Faf LaRage: J'ai connu trop de produits conçus dans la précipitation, ça ne peut pas marcher. Là, j'ai vraiment pris mon temps, je tenais à ne sortir l'album qu'au moment où je me sentirais prêt. L'expérience acquise avec Chroniques de Mars, projet que j'ai suivi de bout en bout, m'a permis de mieux connaître le travail de studio. Avec le recul, il y a des erreurs que tu ne refais pas.

– On retrouve Fonky Family, K-Ryhme Le Roi et bien sûr IAM sur «C'est ma cause». La «famille marseillaise» c'est vraiment une réalité?

– Oui, on se connaît tous depuis des années. Automatiquement, on se retrouve pour des morceaux, des concerts, ou tout simplement dans la rue. On passe du temps ensemble, on parle musique. Et puis, le fait d'avoir des invités sur l'album, c'est aussi une façon de renvoyer la balle à des gens qui m'ont aidé et avec qui j'avais envie de travailler parce que j'aime ce qu'ils font. Mais il y a un moment où j'ai dû freiner sinon on allait vers un Chroniques de Mars 2.

– Le succès d'IAM, ça rend les choses plus faciles pour les rappeurs marseillais?

– Ça aide la ville. Depuis Ombre et lumière, à chaque album d'IAM, le regard des gens sur Marseille change, tout le monde s'intéresse à ce qui s'y passe. Et du coup les opportunités se multiplient. C'est vrai qu'on a un peu loupé le coche avec Ombre et lumière, mais à la sortie de L'Ecole du micro d'argent, on était prêt à faire face. D'autant que dans l'intervalle, des structures se sont mises en place, ce qui a permis aux jeunes groupes de sortir leurs productions.

– Ce «confort» ne risque-t-il pas, à terme, de tuer le rap?

– Pour l'instant, les rappeurs subissent toujours pas mal d'ostracisme. Rares sont ceux qui arrivent à vivre de leur musique. La bataille n'est pas encore gagnée, d'autant que dès qu'un label indépendant commence à bien marcher, il est absorbé par une «major». Ce n'est pas pour rien que le marché est tenu depuis des années par les trois ou quatre mêmes grandes maisons de disques. On ne lutte pas à armes égales…

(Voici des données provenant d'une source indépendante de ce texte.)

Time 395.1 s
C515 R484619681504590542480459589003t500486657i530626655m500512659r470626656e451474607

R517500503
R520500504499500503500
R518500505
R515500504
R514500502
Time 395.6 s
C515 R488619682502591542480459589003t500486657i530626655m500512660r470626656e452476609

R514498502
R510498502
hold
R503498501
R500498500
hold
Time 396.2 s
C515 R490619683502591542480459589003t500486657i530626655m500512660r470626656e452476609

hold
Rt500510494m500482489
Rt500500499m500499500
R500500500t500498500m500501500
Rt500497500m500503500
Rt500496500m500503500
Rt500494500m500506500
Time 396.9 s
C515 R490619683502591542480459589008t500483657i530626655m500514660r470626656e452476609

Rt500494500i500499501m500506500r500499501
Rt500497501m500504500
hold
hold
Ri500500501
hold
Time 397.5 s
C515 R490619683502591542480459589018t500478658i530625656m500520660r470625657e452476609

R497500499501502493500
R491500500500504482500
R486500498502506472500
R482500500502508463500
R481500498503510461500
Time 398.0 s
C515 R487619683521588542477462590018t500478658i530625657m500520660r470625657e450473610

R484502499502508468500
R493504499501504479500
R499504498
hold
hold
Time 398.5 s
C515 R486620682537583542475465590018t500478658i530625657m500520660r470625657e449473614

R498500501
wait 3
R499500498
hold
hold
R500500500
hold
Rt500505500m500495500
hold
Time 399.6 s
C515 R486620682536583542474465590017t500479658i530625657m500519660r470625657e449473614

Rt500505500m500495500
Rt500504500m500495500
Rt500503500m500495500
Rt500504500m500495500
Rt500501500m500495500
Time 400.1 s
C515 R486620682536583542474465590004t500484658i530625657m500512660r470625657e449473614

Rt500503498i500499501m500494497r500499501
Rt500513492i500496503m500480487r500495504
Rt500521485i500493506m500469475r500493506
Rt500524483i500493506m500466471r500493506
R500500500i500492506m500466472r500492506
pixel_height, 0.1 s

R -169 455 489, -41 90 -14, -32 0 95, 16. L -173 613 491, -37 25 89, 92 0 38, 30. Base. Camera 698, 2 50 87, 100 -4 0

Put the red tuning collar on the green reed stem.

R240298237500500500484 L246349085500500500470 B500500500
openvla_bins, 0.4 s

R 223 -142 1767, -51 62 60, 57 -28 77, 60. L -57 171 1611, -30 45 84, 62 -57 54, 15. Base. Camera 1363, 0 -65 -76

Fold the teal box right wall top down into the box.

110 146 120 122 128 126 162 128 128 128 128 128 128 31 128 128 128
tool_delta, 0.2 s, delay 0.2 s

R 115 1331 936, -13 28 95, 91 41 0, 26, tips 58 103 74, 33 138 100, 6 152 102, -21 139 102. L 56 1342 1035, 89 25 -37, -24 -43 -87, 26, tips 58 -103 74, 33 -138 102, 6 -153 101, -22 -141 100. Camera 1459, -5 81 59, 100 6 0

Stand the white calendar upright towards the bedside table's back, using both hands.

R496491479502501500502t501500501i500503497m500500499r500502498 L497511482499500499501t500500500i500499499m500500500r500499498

– Dans cet album il y a un côté très engagé, mais aussi pas mal d'humour…

– Parfois, il faut être sérieux, mais même en studio, il y a toujours une heure où on décroche. Après on se ressaisit et on se remet au boulot. Je voulais que cet aspect des choses soit présent, mais sans que cela devienne marrant. Il y a beaucoup de trucs qui me révoltent comme l'impossibilité de briser les barrières sociales, la misère ou le racisme. Et même si certains thèmes peuvent paraître répétitifs, ces choses méritent d'être dites et redites, parce qu'on oublie vite.

– Pourquoi ne tentez-vous pas d'agir sur le plan politique?

- Il faut être très fort. Le jeu politique c'est très subtil. Tapie a tenté sa chance et on connaît la fin de l'histoire. Ce mec a été coulé et pourtant il avait des milliards. Alors, nous, qu'est-ce qu'on peut faire? Nous discréditer auprès de notre propre public, décevoir les gens qui sont de notre côté? En France, si tu veux faire bouger les choses, tu es obligé d'entrer dans un parti. Et là, on va te bouffer. Nous, on se tient à l'écart, parce que ce monde est dangereux.

– Vous êtes conscient de l'influence que vous avez sur les «petits frères»?

– Je participe à des ateliers d'écriture avec des jeunes dans des centres sociaux. Avant que j'arrive, l'animateur se fait hurler dessus, insulter de tous les côtés. Il ne peut pas les tenir, mais dès que je rentre, c'est le silence complet. Le rap c'est une chose qu'ils respectent Pour eux, on est devenu des exemples. Ils ont vraiment envie d'apprendre et en même temps, ils sont encore plein d'illusions. Mais il ne faut pas leur enlever ça. Il y a dix ans, les jeunes des quartiers voulaient devenir dealers, aujourd'hui ils rêvent de rap. Même s'ils se plantent, ça vaut le coup. J'ai vu des mômes nuls à l'école qui revenaient après deux ou trois ateliers avec des feuilles remplies de textes. Il y a vraiment un potentiel et il faut que les gens cessent de penser que les enfants des quartiers sont des bons à rien.

Faf laRage, C'est ma cause (V2/Musikvertrieb).